The depressed economy has forced some longtime participants like the City of Long Beach and the Budweiser Clydesdales out of the 2012 parade; one float-building operation has shut down. But the president of Natural Balance, Joey Herrick, says his company will have around $300,000 “at least” wrapped up in its record-breaking effort. 
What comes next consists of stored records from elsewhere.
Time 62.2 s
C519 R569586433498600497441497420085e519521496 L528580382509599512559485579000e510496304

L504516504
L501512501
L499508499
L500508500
Since first entering a float in 2009, the company has made its Rose Parade participation a centerpiece of its marketing and promotion efforts. “We work it like nobody’s ever worked it,” Mr. Herrick said.
While Mr. Herrick’s eyes are on the company’s target of six billion media impressions, Mr. Hupp could be said to see things through the other end of the telescope. Part of his motivation to return each year, he says, is the camaraderie of the crews on the nights before the parades, when drivers stay with their floats, tell tales and get little sleep. 

“There’s only a hundred and some-odd people that do this every year,” he said. “Out of the billions of people that are alive and walking this earth, only a small handful can say they’ve driven in the Rose Parade.”
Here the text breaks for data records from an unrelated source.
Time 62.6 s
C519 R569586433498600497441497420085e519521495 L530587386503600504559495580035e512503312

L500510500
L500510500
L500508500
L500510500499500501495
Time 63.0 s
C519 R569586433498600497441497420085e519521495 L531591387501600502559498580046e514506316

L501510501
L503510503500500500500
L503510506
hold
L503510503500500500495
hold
The appeal certainly doesn’t lie in plush accommodations within the driver’s compartment. Despite the advanced design and engineering of the elaborate, moving displays, the floats are in some respects nearly as primitive as their very earliest predecessors.

For example, on Jan. 2, 1905, The Pasadena Daily News reported: “Harry Zier’s automobile was a dream of beauty. The scheme was a barge and the striking effect was made by covering the big touring car entirely with a frame, boat-shaped, so that not a bit of running gear was visible.” 

Three years later, the Redondo Beach Chamber of Commerce entered a 41-foot automotive whale that wagged its tail and flapped its flippers.
If anyone could be called the Harley Earl of parade floats, it would be Isabella Coleman, a local woman who, over six decades, made the motorized displays not only lower, longer and sleeker, but also more ornate, with well-integrated floral designs. 

While the aesthetics improved markedly throughout the 20th century, the mechanical underpinnings evolved relatively little. The chassis of today’s float typically has no suspension whatsoever. In the austere driver’s compartment, there is a single seat of bare plywood.
“We usually bring a stadium seat cushion, or we bring hemorrhoid donuts,” Mr. Hupp said. “The problem with those is, they always end up getting punctured or ripped. It’s like going to San Francisco, blindfolded, on a piece of wood.”
In close proximity to the big engine, the driver can also expect temperatures of up to 120 degrees. A small electric fan is provided, but it does not offer much relief.
Decorating the floats with flowers, seeds and other natural elements leaves debris in odd places. “Every time you turn the fan on, you get a face full of seeds,” Mr. Hupp said. “I don’t care if you’ve been driving an hour. You turn on the fan again, you’re always going to get something in the face.”
It was ever thus. In the official 1949 parade program, an essay addressed the plight of “the forgotten man” who drives the float: 

“He breathes in dust and fumes which are impossible for him to avoid. On a hot day he is drenched with perspiration. On un-California-like days he enjoys his own series of chills. Doing a fine job, lacking any applause, appreciated by but a few, he works for varying amounts and a ticket to the Rose Bowl game. The line for those who want to drive floats next year forms to the right, and please don’t crowd.”
But Mr. Hupp may not line up for 2013. Last week, he phoned the president of Fiesta Parade Floats and announced his intention to retire. “The stress is almost too much,” he said, referring to the challenge of negotiating the course in ever-larger floats. “They’re pushing the limits, and this is as far as I really want to go with it.”